Calculates the sensitivity, specificity and overall accuracy for a prediction result if the corresponding vector of true class labels is provided.
som.nn.accuracy(x, class.labels)
data.frame
containing sensitivity, specificity and accuracy for all
class labels in the data set.
data.frame
with the predictions as returned by the
SOM.nn predict method.
vector
of correct class labels for the predictions.
Sensitivity is the classifier's ability to correctly identify samples of a specific class A. It is defined as
$$sens_{A} = TP_{A} / (TP_{A} + FN_{A})$$
with TP = true positives and FN = false negatives. This is equivalent to the ratio of (correctly identified samples of class A) / (total number of samples of class A).

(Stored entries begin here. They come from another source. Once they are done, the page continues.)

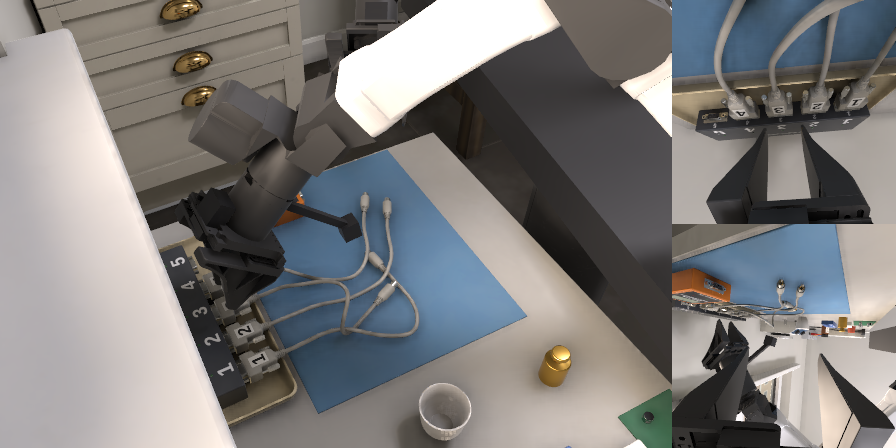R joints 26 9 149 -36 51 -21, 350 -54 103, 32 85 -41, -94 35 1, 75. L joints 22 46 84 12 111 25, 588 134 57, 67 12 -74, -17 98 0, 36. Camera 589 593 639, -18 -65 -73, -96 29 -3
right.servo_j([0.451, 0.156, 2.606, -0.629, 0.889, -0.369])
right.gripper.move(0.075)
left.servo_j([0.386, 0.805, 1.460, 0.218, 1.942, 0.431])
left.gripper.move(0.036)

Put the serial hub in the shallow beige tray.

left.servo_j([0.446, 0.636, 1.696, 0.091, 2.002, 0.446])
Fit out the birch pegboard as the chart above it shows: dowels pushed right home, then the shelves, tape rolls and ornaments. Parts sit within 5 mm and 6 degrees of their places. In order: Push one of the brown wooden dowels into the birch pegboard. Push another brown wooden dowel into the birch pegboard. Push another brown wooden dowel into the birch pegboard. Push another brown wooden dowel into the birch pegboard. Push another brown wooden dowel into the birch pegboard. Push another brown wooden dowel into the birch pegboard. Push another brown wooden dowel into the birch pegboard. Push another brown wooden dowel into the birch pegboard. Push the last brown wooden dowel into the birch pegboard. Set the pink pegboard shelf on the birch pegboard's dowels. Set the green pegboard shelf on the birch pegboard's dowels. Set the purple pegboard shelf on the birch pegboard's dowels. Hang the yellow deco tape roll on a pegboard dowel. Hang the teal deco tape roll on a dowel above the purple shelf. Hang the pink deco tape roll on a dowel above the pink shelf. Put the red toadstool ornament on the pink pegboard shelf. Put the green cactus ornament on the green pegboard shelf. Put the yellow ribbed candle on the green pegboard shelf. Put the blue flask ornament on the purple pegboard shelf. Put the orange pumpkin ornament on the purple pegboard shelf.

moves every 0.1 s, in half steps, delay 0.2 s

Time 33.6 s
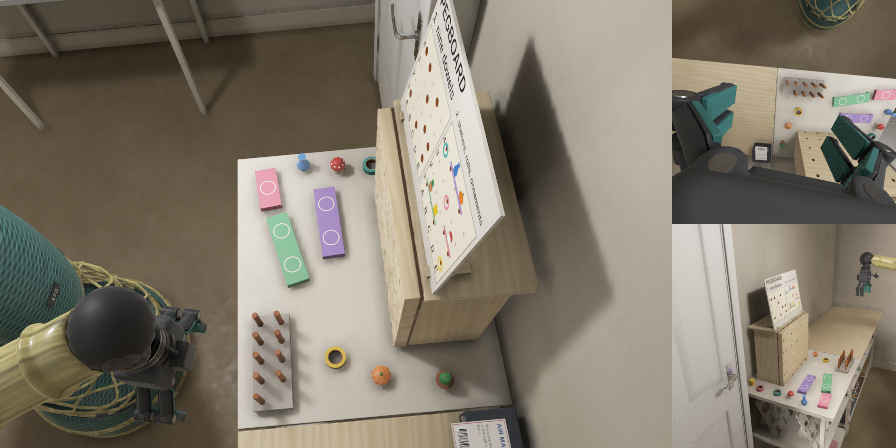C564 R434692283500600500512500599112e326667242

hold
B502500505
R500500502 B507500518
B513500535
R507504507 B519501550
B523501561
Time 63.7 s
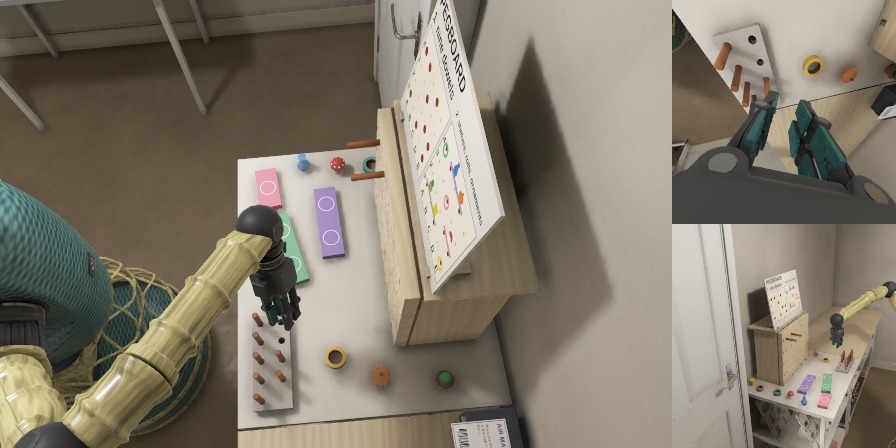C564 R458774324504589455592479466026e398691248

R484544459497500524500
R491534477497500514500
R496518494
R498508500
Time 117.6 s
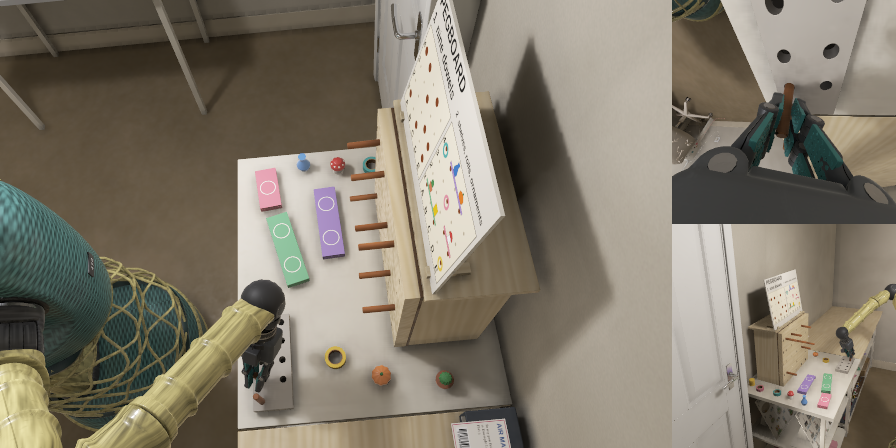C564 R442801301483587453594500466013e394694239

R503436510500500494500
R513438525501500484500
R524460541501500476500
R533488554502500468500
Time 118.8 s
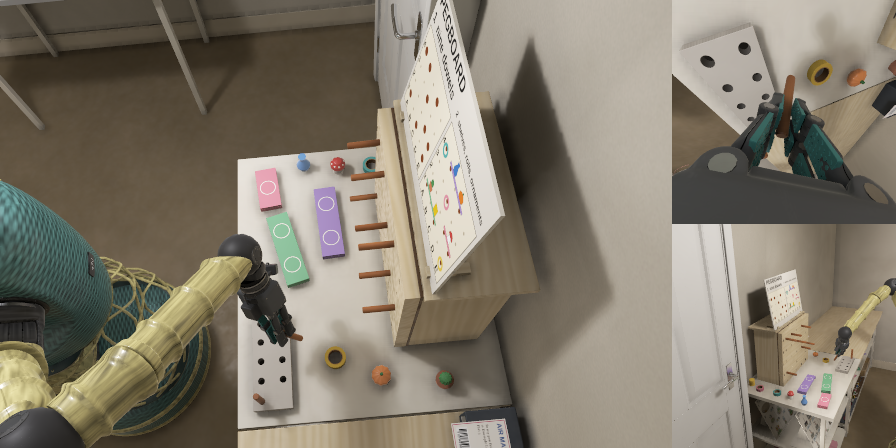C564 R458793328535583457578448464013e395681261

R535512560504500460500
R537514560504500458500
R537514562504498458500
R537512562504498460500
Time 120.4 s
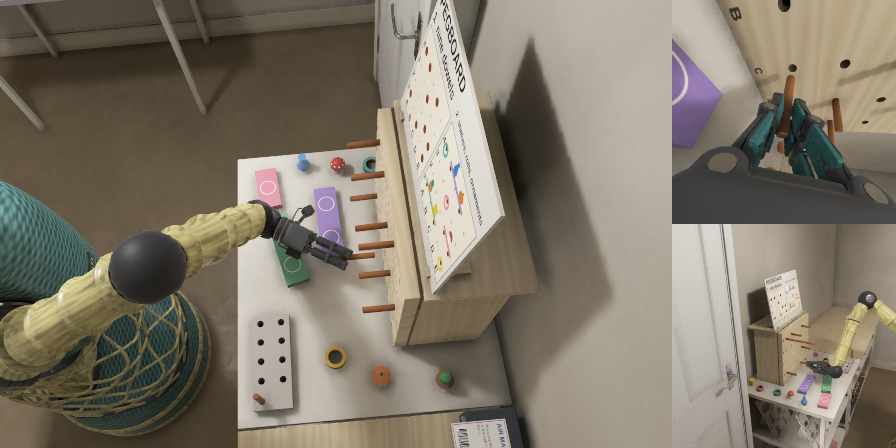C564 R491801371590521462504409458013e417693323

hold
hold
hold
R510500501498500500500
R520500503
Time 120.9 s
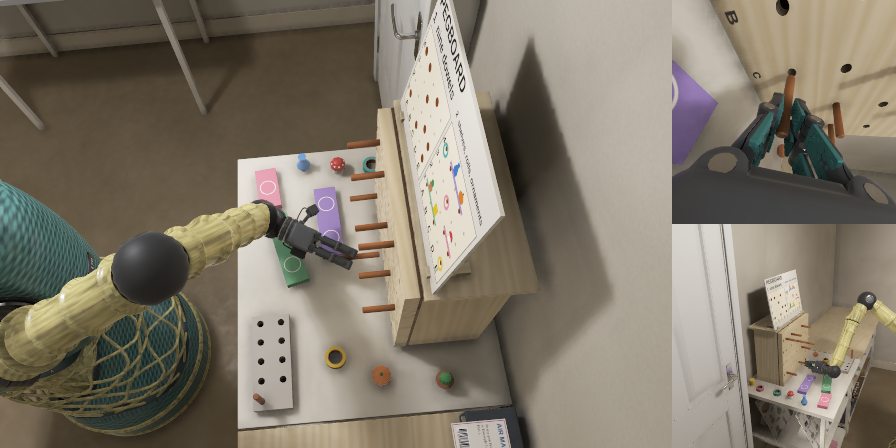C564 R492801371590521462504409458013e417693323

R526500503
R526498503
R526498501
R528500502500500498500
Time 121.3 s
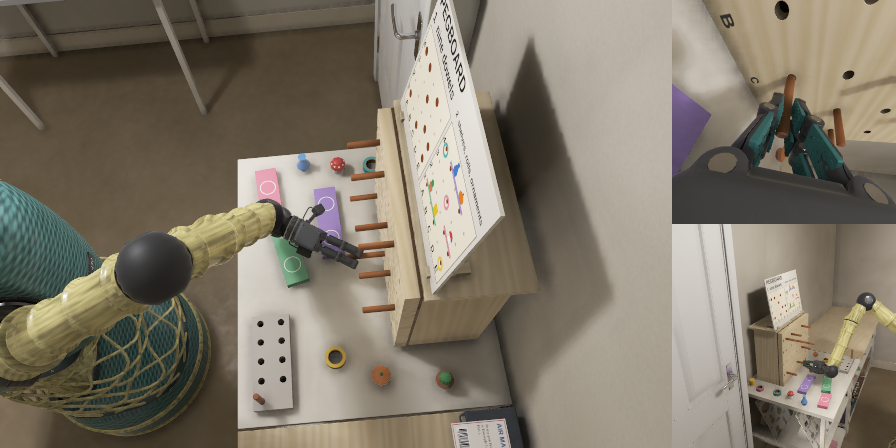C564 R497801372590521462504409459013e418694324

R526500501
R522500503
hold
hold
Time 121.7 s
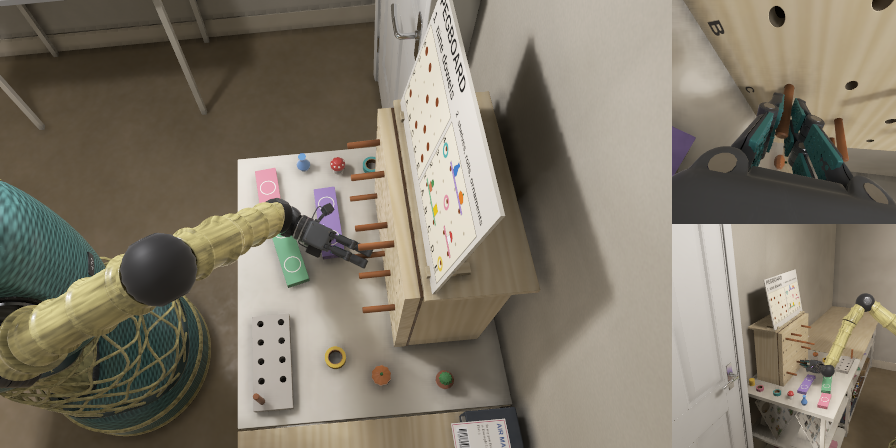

Specificity is the classifier's ability to correctly identify samples not of a specific class A. It is defined as
$$spec_{A} = TN_{A} / (TN_{A} + FP_{A})$$
with TN = true negatives and FP = false positives. This is equivalent to the ratio of (correctly identified samples not in class A) / (total number of samples not in class A).
Accuracy is the classifier's ability to correctly classify samples of a specific class A. It is defined as
$$acc_{A} = (TP_{A} + TN_{A}) / total$$
with TP = true positives, TN = true negatives and total = total number of samples of a class. This is equivalent to the ratio of (correctly classified samples) / (total number of samples).